According to Ton Van, the popular view of China's rulers is: "Weak legal arguments will be supported by strong national power."

cow-tongue, U-shaped line, east sea, nine-dashed line
A map ridicules the cow tongue in a Filipino newspaper by showing China as a province of this country.
Also in Diplomatie, Daniel Schaeffer said that there are two "schools" of the U-shaped line in China. The first “school” is "legal respect," represented by Prof. Lihai, who was appointed judge of the court of international maritime law in August 1996. The second “school” is called "traditional" and it is supported by the Chinese government.
The first “School" is the progressive tendency in China that has been supported by the young researchers and young intellectuals in this country. This is most evident in social forums on Sina.com and other common blogs.
According to the French expert Daniel Schaeffer, Prof. Lihai has significantly contributed to the trend of denying China's cow tongue. In 2000, he suddenly died but the tendency "legal respect" has not been diminished. China's government has repeatedly expressed dissatisfaction and raised difficulty or shut down many blogs but they cannot extinguish "the voice of reason."

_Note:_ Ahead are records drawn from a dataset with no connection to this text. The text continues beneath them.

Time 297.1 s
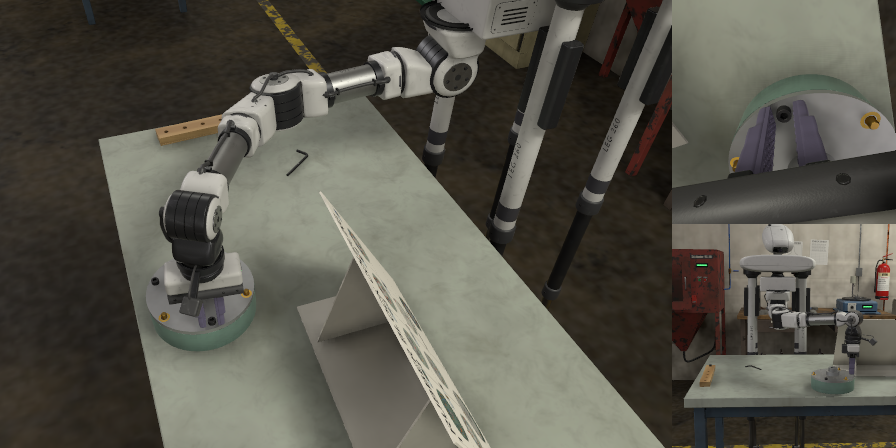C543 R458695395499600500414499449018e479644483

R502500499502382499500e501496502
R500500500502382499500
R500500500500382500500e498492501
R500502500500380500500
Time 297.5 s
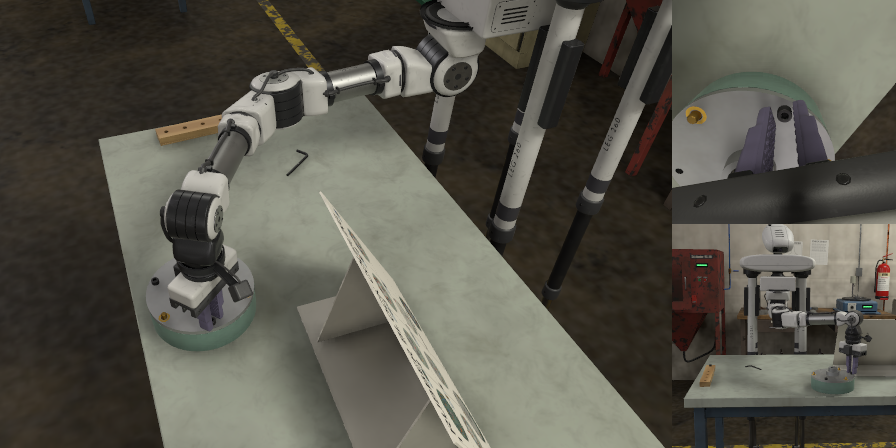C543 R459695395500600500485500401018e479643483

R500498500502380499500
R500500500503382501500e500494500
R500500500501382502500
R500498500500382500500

Prof. Luc Tien of the Chinese Academy of Social Sciences has views different from the perspective of the Chinese government on the East Sea. His research papers and articles were published in the Hong Kong Public Newspaper.

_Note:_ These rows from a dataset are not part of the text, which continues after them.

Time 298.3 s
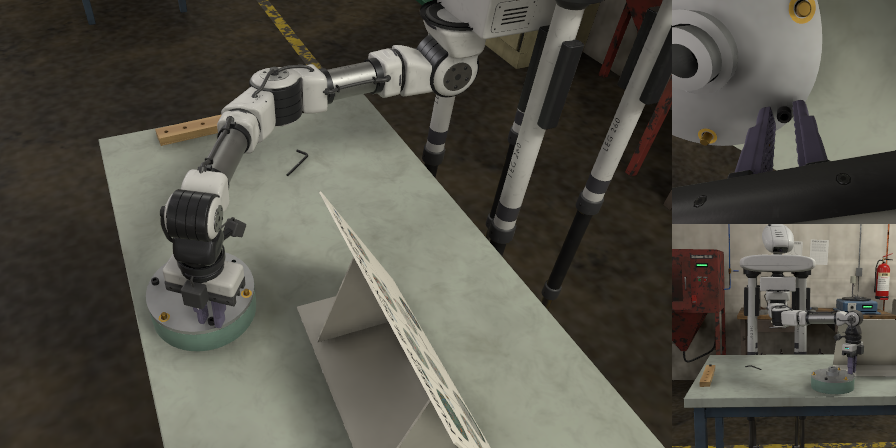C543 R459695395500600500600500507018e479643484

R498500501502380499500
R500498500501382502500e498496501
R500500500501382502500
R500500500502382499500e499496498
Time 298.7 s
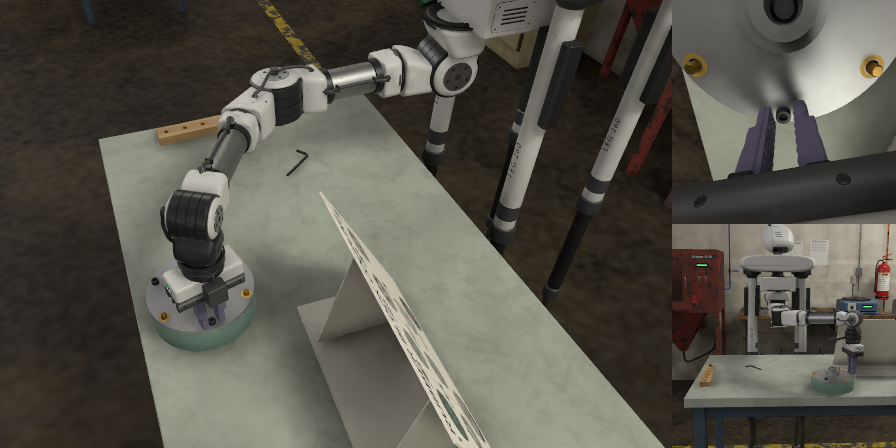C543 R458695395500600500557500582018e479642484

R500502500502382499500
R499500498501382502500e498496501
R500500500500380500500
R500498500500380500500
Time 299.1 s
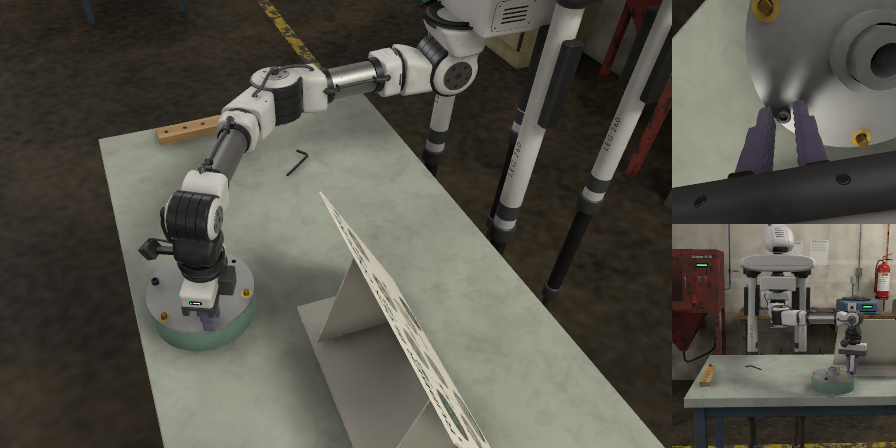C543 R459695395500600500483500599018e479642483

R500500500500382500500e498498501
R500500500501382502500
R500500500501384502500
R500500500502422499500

In the article, the author concluded that the dispute in the East Sea has grown to the extent of damaging the interests of the parties, so it needs the participation and efforts of the parties to change this trend. His views are the views of the Association of Southeast Asian Nations (ASEAN) about the East Sea dispute, which wins the support of many countries around the world.
In the South China Morning dated June 26, 2014, Prof. Ly Vinh Long, from the Xiamen University said: "The abandonment of the cow tongue will completely deal with the vague situation, making negotiations more objectively and reliably and helping rebuilt China’s image as a more reliable partner in the eyes of its neighbors and the international community."
He said that although the Chinese government is determined to pursue the cow tongue, in the end the myth cannot last to force China to be a prisoner for that illusory myth forever!
The Wall Street Journal quoted global military affairs commentator Wu Ge on his verified Weibo account: “If the U.S. wanted to include Hawaii and Guam, and England and France wanted to include their overseas territories, they could have just shown a map of the entire world. Is it really useful putting [these islands] together now? It is nothing but obvious ambition. What [Hunan Map Press] did only shows that the extreme leftists chime in easily with blind patriotism.”